Изабелла надела свое лучшее украшение — как оказалось, зря. Леонардо попросил ее — как всегда учтиво, но без тени сомнения в том, что она может отказать, — снять золотое ожерелье и кольца. Двигаясь в такт мелодии, служанки унесли драгоценности госпожи.
— Совершенная простота, ваша милость, — сказал Леонардо. — Когда я рисую женщину, то стремлюсь изобразить ее душу, а не блеск драгоценностей. Украшения только отвлекают от сути.

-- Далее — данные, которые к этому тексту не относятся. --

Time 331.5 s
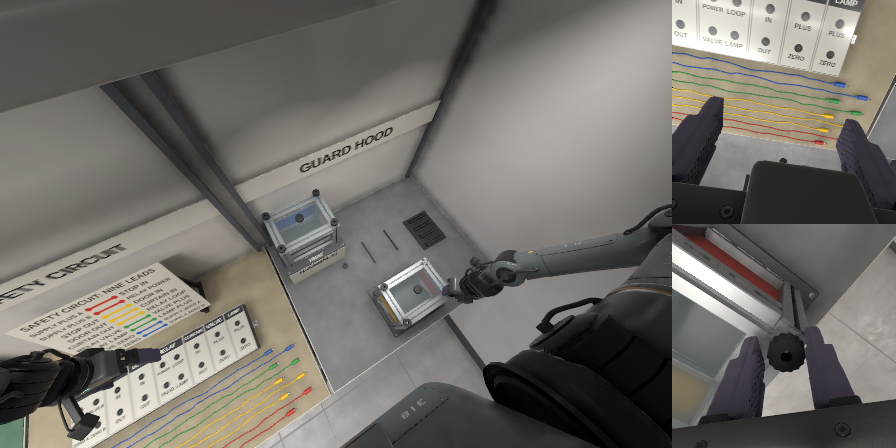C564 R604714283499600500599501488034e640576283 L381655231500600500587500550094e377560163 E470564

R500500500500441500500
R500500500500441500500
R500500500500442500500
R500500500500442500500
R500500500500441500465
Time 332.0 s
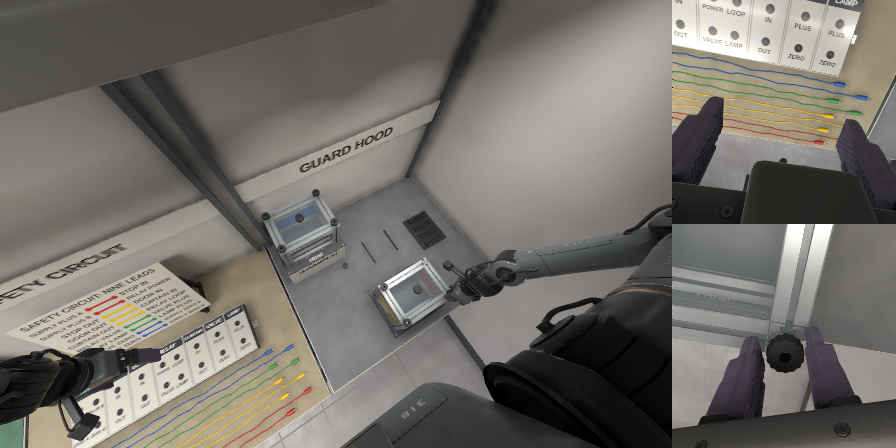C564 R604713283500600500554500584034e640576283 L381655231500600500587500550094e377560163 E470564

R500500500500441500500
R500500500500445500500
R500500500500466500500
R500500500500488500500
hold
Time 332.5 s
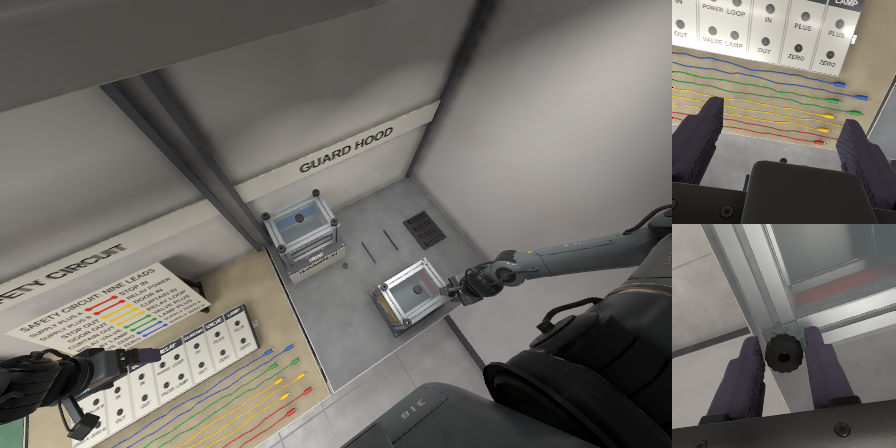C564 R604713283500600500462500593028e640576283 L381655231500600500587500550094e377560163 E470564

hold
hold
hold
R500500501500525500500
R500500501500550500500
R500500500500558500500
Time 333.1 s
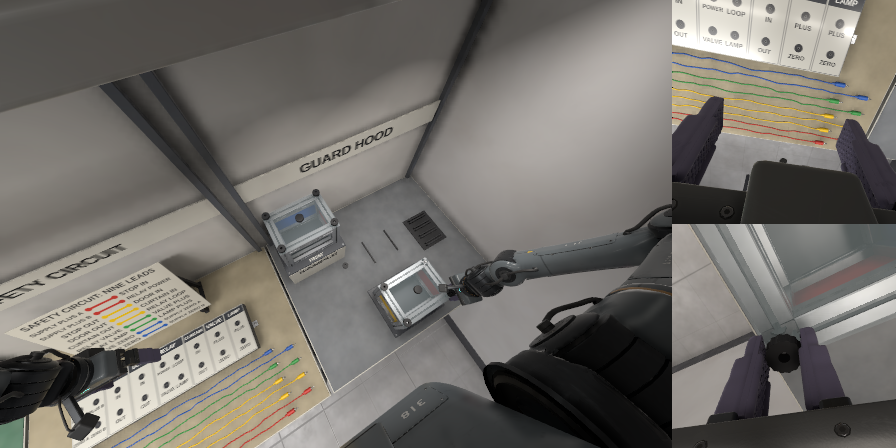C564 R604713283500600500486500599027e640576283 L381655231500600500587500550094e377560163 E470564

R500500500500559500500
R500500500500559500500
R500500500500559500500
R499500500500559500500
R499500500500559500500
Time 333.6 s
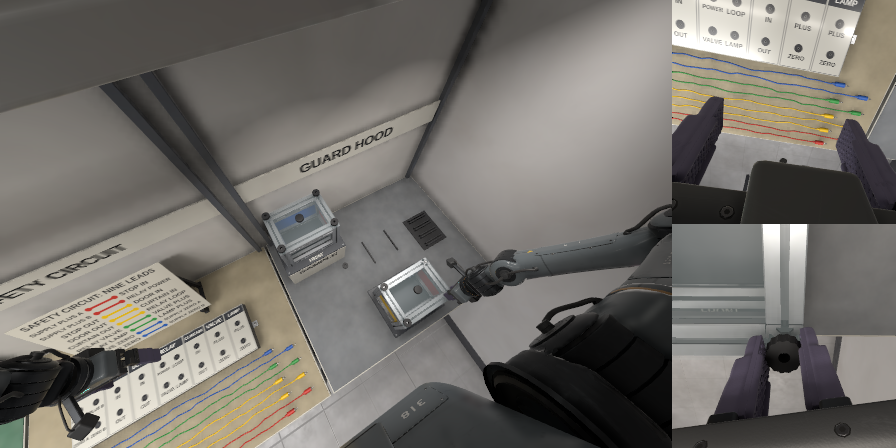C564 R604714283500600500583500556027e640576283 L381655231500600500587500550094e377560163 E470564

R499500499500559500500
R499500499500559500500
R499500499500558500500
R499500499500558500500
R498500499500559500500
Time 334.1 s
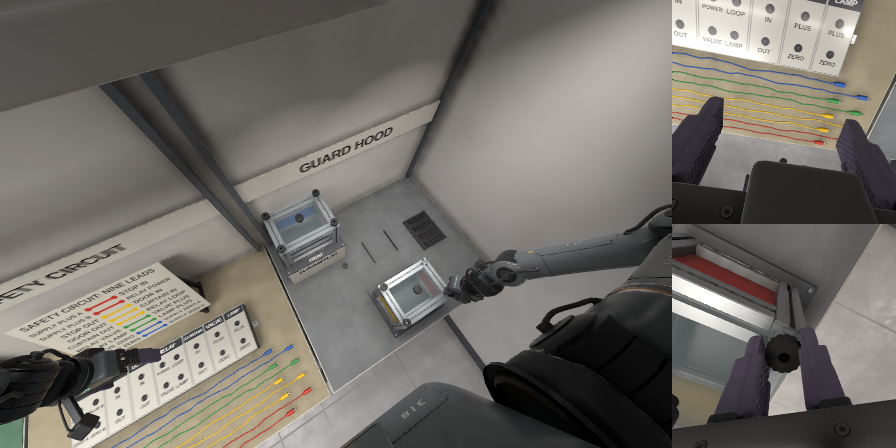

Изабелла хотела высказать художнику тысячу пожеланий о том, каким она видит свой портрет. Однако magistro молчал, а она наслаждалась музыкой. Разве не об этом она мечтала столько лет? Почему это прекрасное мгновение не может длиться вечно? Изабелла узнала юного подмастерья, который вел себя так смело в мастерской Леонардо. Он был так же красив, этот юноша, которого художник называл Салаи, и так же манерно и вместе с тем небрежно прислуживал хозяину. Чем вызвано его пренебрежительное отношение к своему учителю? Нежеланием прислуживать кому бы то ни было? Стремлением угождать именно Леонардо? С тех пор Салаи возмужал, наверняка ему уже исполнилось двадцать. Подмастерье подавал художнику красный и черный мелки, пастель всевозможных оттенков и листки бумаги разной формы и толщины с таким высокомерием, словно предлагал самого себя. Так шеф-повар вносит в столовую особое блюдо для короля. Пританцовывая, юноша двигался под музыку. В отличие от magistro, волосы которого начали редеть, его шевелюра по-прежнему отличалась пышностью. Художник с годами не утратил стройности, только немного горбился, чего раньше Изабелла за ним не замечала. Одежда его, как всегда, поражала изысканностью. Вряд ли этим двоим пришлось покидать Милан в спешке — уж свои-то богатые наряды они успели захватить. На подмастерье было платье из серебристой ткани с огромными причудливой формы рукавами, которые явно мешали ему выполнять свои обязанности, каждый раз грозя перевернуть все, что Салаи так аккуратно раскладывал на столе. Magistro рассеянно принимал материалы, полностью сосредоточившись на своей модели, словно кроме Изабеллы в целом мире не существовало больше никого.
— Я задумал нарисовать ваше лицо в профиль, но торс расположить прямо, — сказал Леонардо. — Словно лицо и тело говорят о разном. То, что выражает лицо, передается через глаза и улыбку. Для того чтобы передать язык тела, способов еще больше.
Изабелле хотелось поговорить с ним, обсудить его теории, понять, как ему удается создавать столь необычайную красоту. Но она молчала — отвлекать Леонардо разговорами казалось Изабелле равносильно тому, как мешать меткому лучнику прицеливаться или поэту искать рифму.